Todos lo miran con asombro, pero antes de que puedan responder les pide en griego lo que los actores a su público al acabar una comedia:
“si os ha gustado, batid palmas y aplaudid al autor”.
Voltea hacia su esposa con esfuerzo y le toma la mano.
“Livia, vive y recuerda nuestra misión; adiós”,
le dice como única despedida. Un instante después, Cayo Julio César Octaviano Augusto muere en los brazos de la mujer que compartió sus sueños y ambiciones, la que lo sostuvo y empujó para que acabara la obra que imaginó luego de que la vigésimo tercer puñalada desgarrara el cuerpo de César. El imperio romano.
Augusto fue un hombre ambicioso a la vez que práctico. Dirigió con astucia el tránsito de la república al imperio y gobernó su extenso territorio por cuarenta y un años ininterrumpidos. Se dice que la máxima festina lente[1] rigió sus actos y moderó su ambición sin aplacar un ápice su determinación. Sabía lo que quería y tuvo la suficiente racionalidad, paciencia y frialdad –cuando no crueldad- para conseguirlo.
Su estrella comenzó a brillar en el firmamento romano tras el crimen político de su tío-abuelo, Cayo Julio César. La aristocracia senatorial creyó que, desaparecido César, podría revitalizar la república de los patres, pero ésta había sido herida de muerte en épocas de los Graco y, debilitada por los que pretendían imponer un gobierno autocrático, cursaba una lenta agonía plagada de guerras civiles.
En su testamento, César lo nombró su principal heredero y lo adoptó como su hijo. La muerte de aquél lo impulsó a continuar su obra y si bien al principio no fue más que un actor de segundo orden entre los que decidían el futuro de la república, no se arredró y tejió alianzas coyunturales que duraron mientras necesitó de ellas y que traicionó sin remordimientos cuando ya no les fueron útiles.
No tuvo empacho en cambiar de bandos y de aliados cuantas veces lo creyó conveniente. Al principio, se asoció a los senadores republicanos –logró embaucar al propio Cicerón- para combatir al líder cesariano Marco Antonio. Luego no dudó en romper esa alianza y tejer una nueva con Antonio para enfrentar a aquellos y derrotarlos en Filipos. No le tembló el pulso para ordenar la proscripción y ejecución de los asesinos de César y de los enemigos del nuevo régimen. En la purga, Cicerón murió a manos de los soldados de su archienemigo Antonio. Al fin, tras la desaparición de la amenaza republicana, se enfrentó a Antonio y a su amante, Cleopatra, y los derrotó en Actium. Había despejado el horizonte de rivales y enemigos. Había llegado a la cima del poder.

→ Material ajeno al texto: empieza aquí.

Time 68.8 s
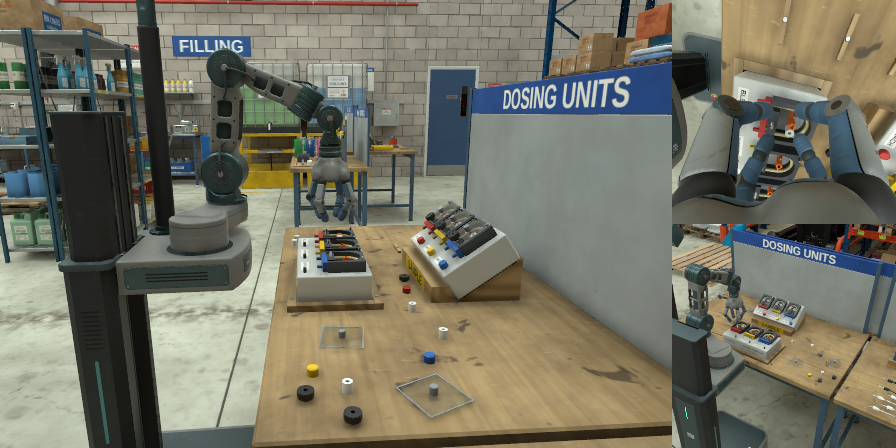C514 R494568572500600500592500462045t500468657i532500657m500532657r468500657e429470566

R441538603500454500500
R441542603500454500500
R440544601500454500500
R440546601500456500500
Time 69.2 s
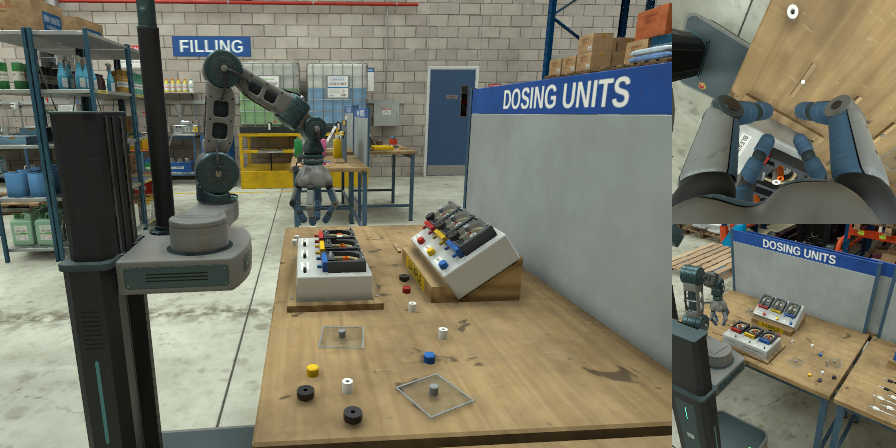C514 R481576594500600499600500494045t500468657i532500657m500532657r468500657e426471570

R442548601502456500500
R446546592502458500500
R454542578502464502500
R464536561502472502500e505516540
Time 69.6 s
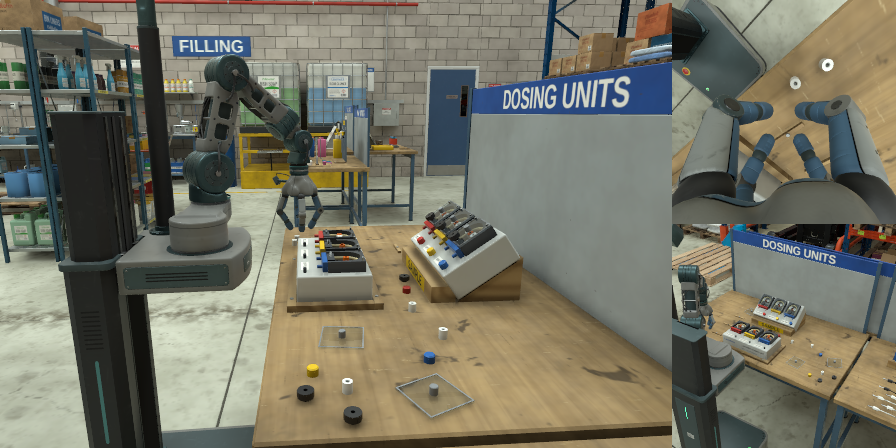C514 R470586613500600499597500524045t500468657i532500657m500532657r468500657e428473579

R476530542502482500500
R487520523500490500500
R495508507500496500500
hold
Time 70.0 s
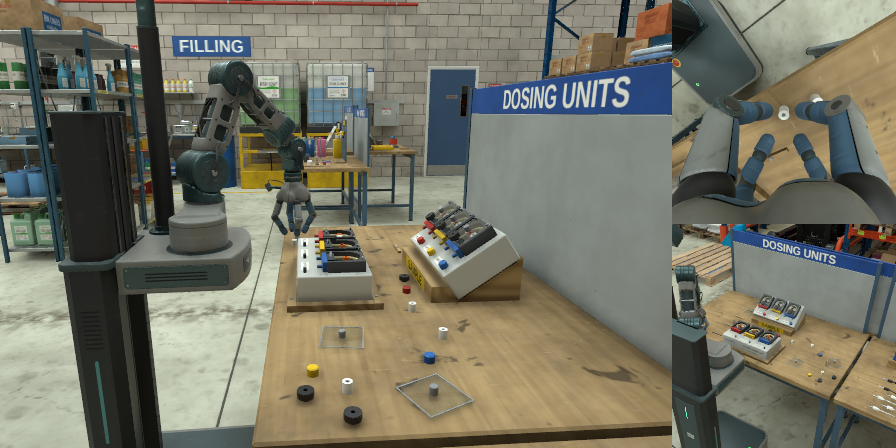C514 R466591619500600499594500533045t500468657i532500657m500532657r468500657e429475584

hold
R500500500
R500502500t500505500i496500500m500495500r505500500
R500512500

Con todo, su prudencia se sobrepuso a su ego. No sería rey. Los romanos odiaban la monarquía al punto de asesinar a los que añoraban su regreso. Por eso urdió una nueva forma de gobierno que no excluía del poder –al menos en lo formal- a la aristocracia senatorial. El principado. Un poder temporal, como el de los magistrados republicanos, que renovó para sí mismo sin interrupciones hasta su muerte, despreciando esa temporalidad. Se convirtió en princeps, primus inter pares, y durante los años que duró su imperium concentró en su persona el poder de las distintas magistraturas en una solapada autocracia.
Como príncipe de Roma, llevó a cabo una ardua tarea. Dictó leyes en pro del matrimonio y la maternidad en un intento por recrear la antigua moral resquebrajada durante las guerras civiles; promovió las artes y apoyó a los artistas; expandió las fronteras a confines nunca antes alcanzados y pacificó las provincias; hizo de Roma una capital bella y lujosa, restauró templos y construyó magníficas estructuras sin escatimar mármol ni lujos:
“me encontré una ciudad de ladrillo y la dejé de mármol”,
pero se cuidó muy bien de no vivir en un palacio y nunca dejó su casa del Palatino.
Autócrata frío y sagaz, resistió la tentación de caer en excesos innecesarios, a diferencia de algunos de los emperadores que le sucedieron. Eso no le impidió ser inflexible con los que obstaculizaban sus planes y no dudó en ordenar ejecuciones y destierros, como el de su propia hija acusada de conductas reñidas con su legislación moral.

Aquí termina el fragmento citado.